As a researcher in the field of PKU and a recipient of funding from the PKU community,
I am often asked about the status, timeline, and cost of various PKU research projects.
Many of these questions are challenging to answer given the complexities of basic
science and drug discovery. But I believe this newsletter is the right forum for educating
the PKU community about the drug development process.
Drug Costs/Timelines
Reports on the average cost to develop new drugs vary widely, but some reports indicate that it is between $400 and $800 million. This large amount includes costs incurred because of the rate of failure. It also reflects the high-risk nature of drug development. The numbers also are biased by the expensive development costs at big pharmaceutical firms that are pursuing studies on small molecule (oral) drugs that have very large markets.More pertinent to PKU are the small biotech companies focused on smaller business markets and protein therapeutics. The costs can be less than noted above, but are still significant.
If one tries to factor in all of the failures along the way and only consider drug development and clinical trials, the cost range is still substantial, from $20 million to more than $100 million.
The time frame is just as broad and can range from 7 years to more than 12 years from start of development to the market, and is largely dependent on the therapeutic area (for example, anti-infectives, cancer, neurological). Whether a big pharmaceutical company or a smaller biotechnology company, the steps the company goes through to create a new drug are the same. They include: gaining understanding of the disease or disorder, evaluating hundreds to thousands of compounds, optimizing potential therapeutic molecules, test tube studies prior to preclinical studies, preclinical studies where animal models are used prior to testing in humans, and then the three (possibly four) phases of FDA-monitored human clinical trials where safety, effectiveness, regimen protocols (i.e., dosage and frequency of treatment), and long term use must be evaluated. Thus it is not surprising that it takes so long and costs so much to develop a new therapeutic.
Cofactor BH4 Drug Discovery
From 1999-2002 there was a great deal of PKU research done by the laboratories of Kure (Japan), Blau (Switzerland), and others on using BH4 (a cofactor for the enzyme deficient in PKU) to help patients with PKU. Because BH4 had previously been used in Japan (for another disorder) and in smaller trials elsewhere, there was a better understanding of the safety and effectiveness of the molecule. However, cost was still a major factor for BH4; a new manufacturing process had to be developed to lower cost of production. Also, further laboratory studies needed to be completed to improve our understanding of the effects of BH4 on PKU.Importantly, the FDA requires completion of a vigorous series of clinical trials before a drug can be approved for general use. Listed in the table above is a timeline for BH4 (in the form of KuvanTM, or sapropterin dihydrochloride, previously referred to as Phenoptin) clinical development program by BioMarin Pharma-ceutical Inc. You will note the speed of clinical trials relative to what generally happens in drug development, as discussed in the previous section, without any decrease in the safety analysis (which the FDA will not tolerate).
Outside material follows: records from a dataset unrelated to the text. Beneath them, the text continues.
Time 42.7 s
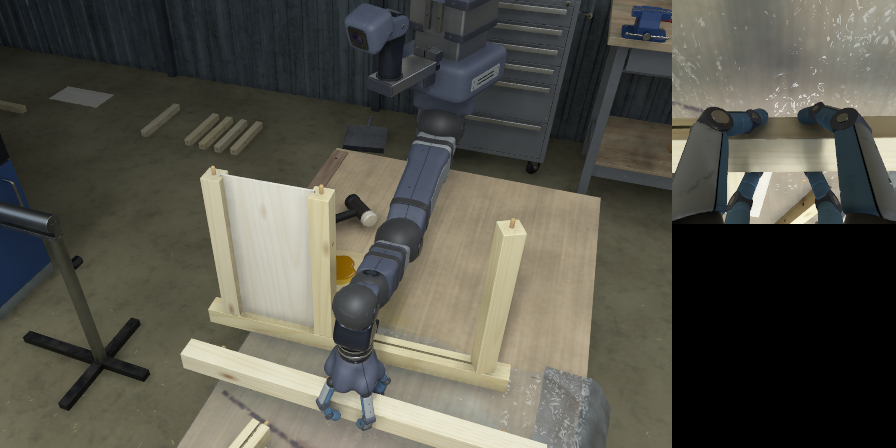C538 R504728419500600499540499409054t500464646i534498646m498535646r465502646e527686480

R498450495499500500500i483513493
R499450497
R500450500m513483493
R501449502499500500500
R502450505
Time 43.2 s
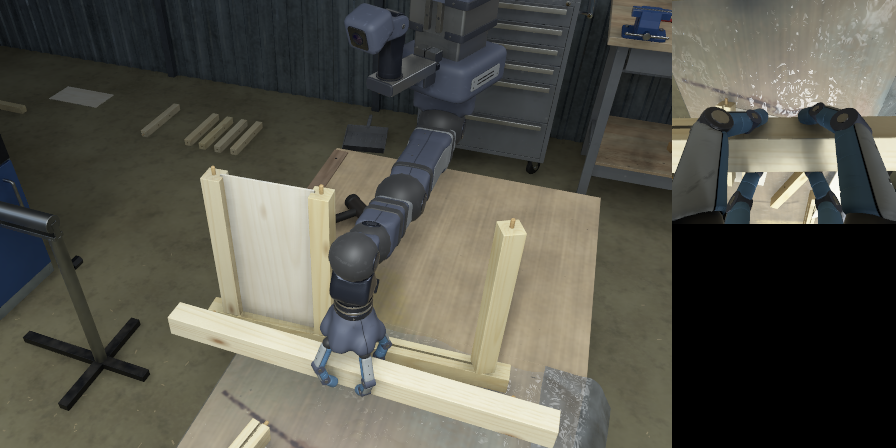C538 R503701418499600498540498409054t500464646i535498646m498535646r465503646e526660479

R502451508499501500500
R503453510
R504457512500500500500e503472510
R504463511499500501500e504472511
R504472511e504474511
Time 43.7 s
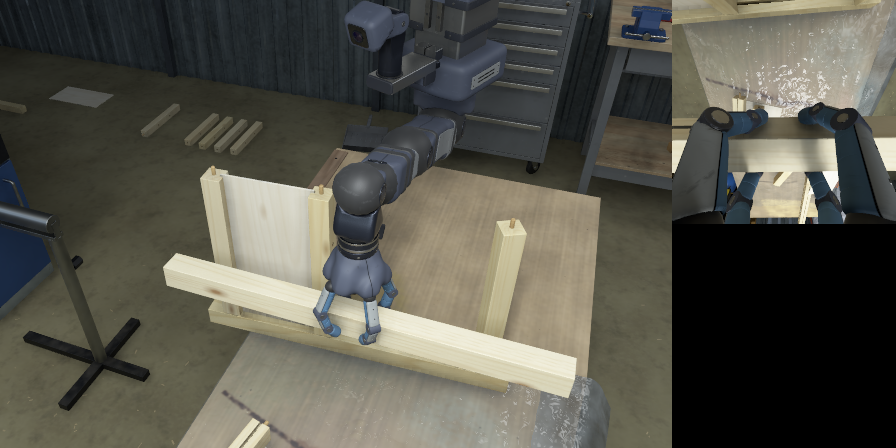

Enzyme Substitution Drug Discovery
In addition to the basic science research that the Steven’s laboratory has been conducting over the past several years to understand who is responsive to BH4 treatment and who is not, our laboratory also has been heavily focused on the development of an enzyme substitution therapeutic for patients with PKU who do not respond to therapy with BH4.This work has been done in close collaboration with the Scriver laboratory at McGill University and BioMarin Pharmaceutical Inc.
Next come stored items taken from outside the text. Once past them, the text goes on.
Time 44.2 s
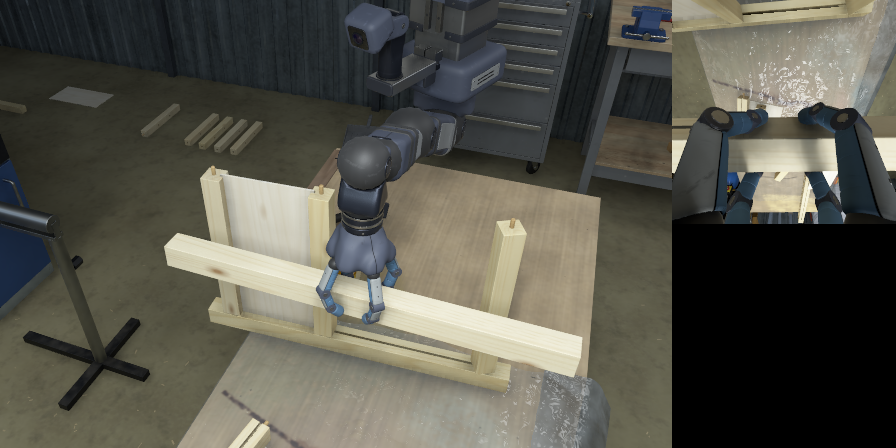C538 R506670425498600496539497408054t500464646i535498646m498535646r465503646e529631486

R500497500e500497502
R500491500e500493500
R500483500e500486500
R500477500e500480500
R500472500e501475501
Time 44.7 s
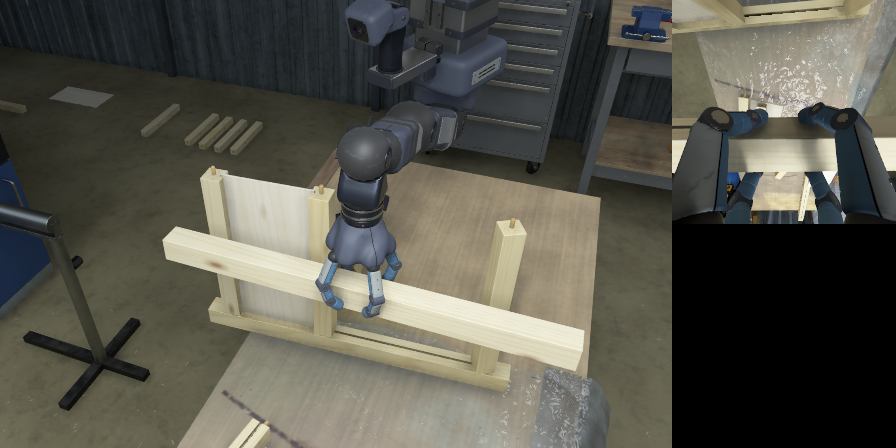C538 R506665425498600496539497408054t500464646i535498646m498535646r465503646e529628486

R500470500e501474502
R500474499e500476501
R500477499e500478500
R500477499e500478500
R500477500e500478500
In fall 2006, our research in the Steven’s laboratory took a new direction. Our collaborative basic science research on evaluating the potential for a once- or twice-a-week injectable enzyme therapeutic advanced to the stage that the program is now moving along into preclinical studies at BioMarin.
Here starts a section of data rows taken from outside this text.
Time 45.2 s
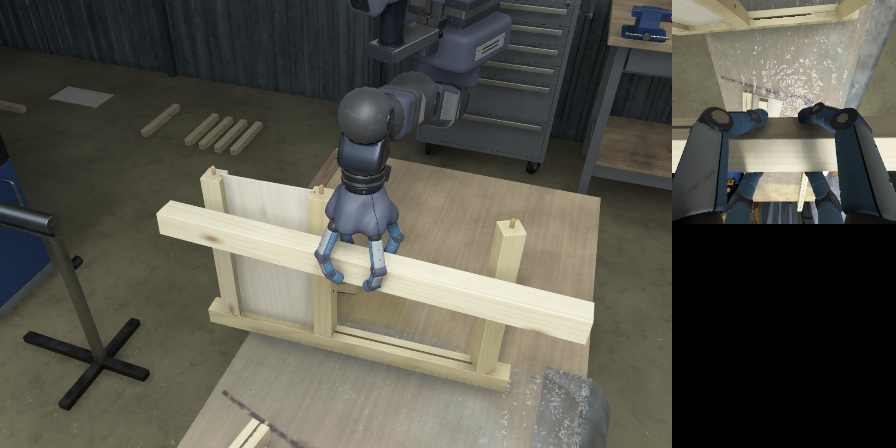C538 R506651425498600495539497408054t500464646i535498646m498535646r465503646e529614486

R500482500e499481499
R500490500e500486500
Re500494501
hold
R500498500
We also obtained a $2 million dollar grant from the U.S. National Institutes of Health (NIH), as a three-year research grant, to try to convert the injectable therapeutic into an orally available therapeutic. Because of reductions in the NIH budget, we were only awarded 85% of the amount needed to conduct the proposed research. Fortunately, we received an award from the Mid-Atlantic Connection for PKU and Allied Disorders (MACPAD) to cover the 15% shortfall in the NIH award for the first year of funding. We will be requesting a similar amount from the PKU community again this year to compensate for the continued reduction in funding during the second year of the grant.
We believe the potential conversion of an injectable therapeutic to an orally available therapeutic will be beneficial for those individuals with PKU who cannot benefit from BH4 therapy. Not only will this research help individuals with PKU, but it is possible that the methods we are developing to create the oral therapeutic also can be applied to other metabolic disorders currently treated with injectable therapeutics.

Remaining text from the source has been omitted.